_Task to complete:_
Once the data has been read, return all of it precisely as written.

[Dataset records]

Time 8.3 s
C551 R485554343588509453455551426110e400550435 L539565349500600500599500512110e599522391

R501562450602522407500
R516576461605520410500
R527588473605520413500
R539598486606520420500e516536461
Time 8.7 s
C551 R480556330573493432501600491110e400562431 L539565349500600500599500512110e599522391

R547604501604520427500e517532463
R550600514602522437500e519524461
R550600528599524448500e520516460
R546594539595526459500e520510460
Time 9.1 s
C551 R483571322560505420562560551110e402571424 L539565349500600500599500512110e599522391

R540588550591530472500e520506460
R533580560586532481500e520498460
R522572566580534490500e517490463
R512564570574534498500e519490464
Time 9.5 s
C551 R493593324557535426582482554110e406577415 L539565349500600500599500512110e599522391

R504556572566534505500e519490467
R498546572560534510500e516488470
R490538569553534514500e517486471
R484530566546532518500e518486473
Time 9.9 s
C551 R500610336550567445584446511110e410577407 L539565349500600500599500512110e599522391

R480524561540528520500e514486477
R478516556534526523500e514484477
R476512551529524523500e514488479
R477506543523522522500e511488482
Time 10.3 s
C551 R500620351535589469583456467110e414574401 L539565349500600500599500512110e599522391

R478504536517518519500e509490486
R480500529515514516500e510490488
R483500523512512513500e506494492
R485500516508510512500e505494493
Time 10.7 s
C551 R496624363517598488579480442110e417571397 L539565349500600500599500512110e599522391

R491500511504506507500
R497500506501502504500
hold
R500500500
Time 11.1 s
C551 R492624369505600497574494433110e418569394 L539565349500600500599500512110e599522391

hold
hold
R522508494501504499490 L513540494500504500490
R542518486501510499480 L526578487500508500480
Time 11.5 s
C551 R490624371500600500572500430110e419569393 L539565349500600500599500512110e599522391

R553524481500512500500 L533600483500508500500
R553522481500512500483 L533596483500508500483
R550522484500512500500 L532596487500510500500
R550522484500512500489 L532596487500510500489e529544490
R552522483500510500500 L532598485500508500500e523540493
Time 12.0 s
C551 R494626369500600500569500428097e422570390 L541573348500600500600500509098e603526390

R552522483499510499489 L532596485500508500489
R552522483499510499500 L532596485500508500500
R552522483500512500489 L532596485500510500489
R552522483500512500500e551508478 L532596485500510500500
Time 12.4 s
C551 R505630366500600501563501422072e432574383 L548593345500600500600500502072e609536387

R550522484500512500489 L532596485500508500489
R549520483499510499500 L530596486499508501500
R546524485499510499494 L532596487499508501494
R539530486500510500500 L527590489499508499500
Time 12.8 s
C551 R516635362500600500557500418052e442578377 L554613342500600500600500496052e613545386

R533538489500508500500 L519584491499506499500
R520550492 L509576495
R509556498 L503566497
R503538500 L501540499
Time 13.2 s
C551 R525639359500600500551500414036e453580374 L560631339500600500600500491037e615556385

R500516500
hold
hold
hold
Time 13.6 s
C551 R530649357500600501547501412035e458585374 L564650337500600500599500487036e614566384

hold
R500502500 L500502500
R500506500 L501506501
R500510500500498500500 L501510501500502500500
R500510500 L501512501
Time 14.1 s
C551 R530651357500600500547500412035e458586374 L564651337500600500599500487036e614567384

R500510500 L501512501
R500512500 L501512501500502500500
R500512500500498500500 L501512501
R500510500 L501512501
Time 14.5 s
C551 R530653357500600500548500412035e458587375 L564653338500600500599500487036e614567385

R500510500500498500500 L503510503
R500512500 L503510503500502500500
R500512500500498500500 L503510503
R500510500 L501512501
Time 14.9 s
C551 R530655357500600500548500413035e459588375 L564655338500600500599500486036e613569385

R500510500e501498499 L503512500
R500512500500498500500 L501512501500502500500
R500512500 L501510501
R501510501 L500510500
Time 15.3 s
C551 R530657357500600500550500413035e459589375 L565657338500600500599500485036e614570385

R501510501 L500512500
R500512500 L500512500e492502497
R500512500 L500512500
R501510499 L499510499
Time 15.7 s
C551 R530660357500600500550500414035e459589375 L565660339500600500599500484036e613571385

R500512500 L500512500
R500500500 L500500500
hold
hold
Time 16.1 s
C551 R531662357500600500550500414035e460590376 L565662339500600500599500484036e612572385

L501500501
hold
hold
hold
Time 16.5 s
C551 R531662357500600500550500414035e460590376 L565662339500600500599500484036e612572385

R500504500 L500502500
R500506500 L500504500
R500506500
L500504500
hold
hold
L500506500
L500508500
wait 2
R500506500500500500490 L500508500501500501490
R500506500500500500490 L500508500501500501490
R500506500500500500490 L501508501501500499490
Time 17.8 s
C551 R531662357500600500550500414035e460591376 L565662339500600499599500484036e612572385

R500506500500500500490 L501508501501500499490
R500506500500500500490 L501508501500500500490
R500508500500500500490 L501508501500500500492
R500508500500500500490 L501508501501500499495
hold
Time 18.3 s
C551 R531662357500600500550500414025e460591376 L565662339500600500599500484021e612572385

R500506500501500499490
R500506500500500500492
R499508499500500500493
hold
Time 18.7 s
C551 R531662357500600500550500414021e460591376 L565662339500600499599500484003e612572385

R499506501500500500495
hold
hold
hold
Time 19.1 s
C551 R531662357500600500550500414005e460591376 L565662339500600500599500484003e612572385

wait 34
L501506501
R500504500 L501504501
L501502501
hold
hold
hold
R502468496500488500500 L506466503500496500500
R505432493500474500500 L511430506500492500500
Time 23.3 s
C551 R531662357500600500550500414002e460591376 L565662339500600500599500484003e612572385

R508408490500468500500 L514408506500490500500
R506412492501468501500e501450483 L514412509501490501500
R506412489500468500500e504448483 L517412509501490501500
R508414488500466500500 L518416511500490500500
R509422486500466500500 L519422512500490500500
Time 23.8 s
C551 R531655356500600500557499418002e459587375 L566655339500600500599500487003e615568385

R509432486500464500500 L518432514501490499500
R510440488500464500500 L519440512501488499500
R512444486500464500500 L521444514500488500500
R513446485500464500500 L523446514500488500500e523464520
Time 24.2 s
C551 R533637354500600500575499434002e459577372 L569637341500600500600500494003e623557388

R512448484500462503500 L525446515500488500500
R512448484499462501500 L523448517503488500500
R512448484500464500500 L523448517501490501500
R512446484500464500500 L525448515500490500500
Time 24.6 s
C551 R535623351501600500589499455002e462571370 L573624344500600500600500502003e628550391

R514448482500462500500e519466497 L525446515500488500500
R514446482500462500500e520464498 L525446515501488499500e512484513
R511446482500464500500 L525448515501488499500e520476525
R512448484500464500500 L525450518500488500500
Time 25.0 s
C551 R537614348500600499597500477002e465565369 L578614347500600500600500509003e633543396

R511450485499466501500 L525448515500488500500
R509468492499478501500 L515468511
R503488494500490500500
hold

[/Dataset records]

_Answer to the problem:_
Time 8.3 s
C551 R485554343588509453455551426110e400550435 L539565349500600500599500512110e599522391

R501562450602522407500
R516576461605520410500
R527588473605520413500
R539598486606520420500e516536461
Time 8.7 s
C551 R480556330573493432501600491110e400562431 L539565349500600500599500512110e599522391

R547604501604520427500e517532463
R550600514602522437500e519524461
R550600528599524448500e520516460
R546594539595526459500e520510460
Time 9.1 s
C551 R483571322560505420562560551110e402571424 L539565349500600500599500512110e599522391

R540588550591530472500e520506460
R533580560586532481500e520498460
R522572566580534490500e517490463
R512564570574534498500e519490464
Time 9.5 s
C551 R493593324557535426582482554110e406577415 L539565349500600500599500512110e599522391

R504556572566534505500e519490467
R498546572560534510500e516488470
R490538569553534514500e517486471
R484530566546532518500e518486473
Time 9.9 s
C551 R500610336550567445584446511110e410577407 L539565349500600500599500512110e599522391

R480524561540528520500e514486477
R478516556534526523500e514484477
R476512551529524523500e514488479
R477506543523522522500e511488482
Time 10.3 s
C551 R500620351535589469583456467110e414574401 L539565349500600500599500512110e599522391

R478504536517518519500e509490486
R480500529515514516500e510490488
R483500523512512513500e506494492
R485500516508510512500e505494493
Time 10.7 s
C551 R496624363517598488579480442110e417571397 L539565349500600500599500512110e599522391

R491500511504506507500
R497500506501502504500
hold
R500500500
Time 11.1 s
C551 R492624369505600497574494433110e418569394 L539565349500600500599500512110e599522391

hold
hold
R522508494501504499490 L513540494500504500490
R542518486501510499480 L526578487500508500480
Time 11.5 s
C551 R490624371500600500572500430110e419569393 L539565349500600500599500512110e599522391

R553524481500512500500 L533600483500508500500
R553522481500512500483 L533596483500508500483
R550522484500512500500 L532596487500510500500
R550522484500512500489 L532596487500510500489e529544490
R552522483500510500500 L532598485500508500500e523540493
Time 12.0 s
C551 R494626369500600500569500428097e422570390 L541573348500600500600500509098e603526390

R552522483499510499489 L532596485500508500489
R552522483499510499500 L532596485500508500500
R552522483500512500489 L532596485500510500489
R552522483500512500500e551508478 L532596485500510500500
Time 12.4 s
C551 R505630366500600501563501422072e432574383 L548593345500600500600500502072e609536387

R550522484500512500489 L532596485500508500489
R549520483499510499500 L530596486499508501500
R546524485499510499494 L532596487499508501494
R539530486500510500500 L527590489499508499500
Time 12.8 s
C551 R516635362500600500557500418052e442578377 L554613342500600500600500496052e613545386

R533538489500508500500 L519584491499506499500
R520550492 L509576495
R509556498 L503566497
R503538500 L501540499
Time 13.2 s
C551 R525639359500600500551500414036e453580374 L560631339500600500600500491037e615556385

R500516500
hold
hold
hold
Time 13.6 s
C551 R530649357500600501547501412035e458585374 L564650337500600500599500487036e614566384

hold
R500502500 L500502500
R500506500 L501506501
R500510500500498500500 L501510501500502500500
R500510500 L501512501
Time 14.1 s
C551 R530651357500600500547500412035e458586374 L564651337500600500599500487036e614567384

R500510500 L501512501
R500512500 L501512501500502500500
R500512500500498500500 L501512501
R500510500 L501512501
Time 14.5 s
C551 R530653357500600500548500412035e458587375 L564653338500600500599500487036e614567385

R500510500500498500500 L503510503
R500512500 L503510503500502500500
R500512500500498500500 L503510503
R500510500 L501512501
Time 14.9 s
C551 R530655357500600500548500413035e459588375 L564655338500600500599500486036e613569385

R500510500e501498499 L503512500
R500512500500498500500 L501512501500502500500
R500512500 L501510501
R501510501 L500510500
Time 15.3 s
C551 R530657357500600500550500413035e459589375 L565657338500600500599500485036e614570385

R501510501 L500512500
R500512500 L500512500e492502497
R500512500 L500512500
R501510499 L499510499
Time 15.7 s
C551 R530660357500600500550500414035e459589375 L565660339500600500599500484036e613571385

R500512500 L500512500
R500500500 L500500500
hold
hold
Time 16.1 s
C551 R531662357500600500550500414035e460590376 L565662339500600500599500484036e612572385

L501500501
hold
hold
hold
Time 16.5 s
C551 R531662357500600500550500414035e460590376 L565662339500600500599500484036e612572385

R500504500 L500502500
R500506500 L500504500
R500506500
L500504500
hold
hold
L500506500
L500508500
wait 2
R500506500500500500490 L500508500501500501490
R500506500500500500490 L500508500501500501490
R500506500500500500490 L501508501501500499490
Time 17.8 s
C551 R531662357500600500550500414035e460591376 L565662339500600499599500484036e612572385

R500506500500500500490 L501508501501500499490
R500506500500500500490 L501508501500500500490
R500508500500500500490 L501508501500500500492
R500508500500500500490 L501508501501500499495
hold
Time 18.3 s
C551 R531662357500600500550500414025e460591376 L565662339500600500599500484021e612572385

R500506500501500499490
R500506500500500500492
R499508499500500500493
hold
Time 18.7 s
C551 R531662357500600500550500414021e460591376 L565662339500600499599500484003e612572385

R499506501500500500495
hold
hold
hold
Time 19.1 s
C551 R531662357500600500550500414005e460591376 L565662339500600500599500484003e612572385

wait 34
L501506501
R500504500 L501504501
L501502501
hold
hold
hold
R502468496500488500500 L506466503500496500500
R505432493500474500500 L511430506500492500500
Time 23.3 s
C551 R531662357500600500550500414002e460591376 L565662339500600500599500484003e612572385

R508408490500468500500 L514408506500490500500
R506412492501468501500e501450483 L514412509501490501500
R506412489500468500500e504448483 L517412509501490501500
R508414488500466500500 L518416511500490500500
R509422486500466500500 L519422512500490500500
Time 23.8 s
C551 R531655356500600500557499418002e459587375 L566655339500600500599500487003e615568385

R509432486500464500500 L518432514501490499500
R510440488500464500500 L519440512501488499500
R512444486500464500500 L521444514500488500500
R513446485500464500500 L523446514500488500500e523464520
Time 24.2 s
C551 R533637354500600500575499434002e459577372 L569637341500600500600500494003e623557388

R512448484500462503500 L525446515500488500500
R512448484499462501500 L523448517503488500500
R512448484500464500500 L523448517501490501500
R512446484500464500500 L525448515500490500500
Time 24.6 s
C551 R535623351501600500589499455002e462571370 L573624344500600500600500502003e628550391

R514448482500462500500e519466497 L525446515500488500500
R514446482500462500500e520464498 L525446515501488499500e512484513
R511446482500464500500 L525448515501488499500e520476525
R512448484500464500500 L525450518500488500500
Time 25.0 s
C551 R537614348500600499597500477002e465565369 L578614347500600500600500509003e633543396

R511450485499466501500 L525448515500488500500
R509468492499478501500 L515468511
R503488494500490500500
hold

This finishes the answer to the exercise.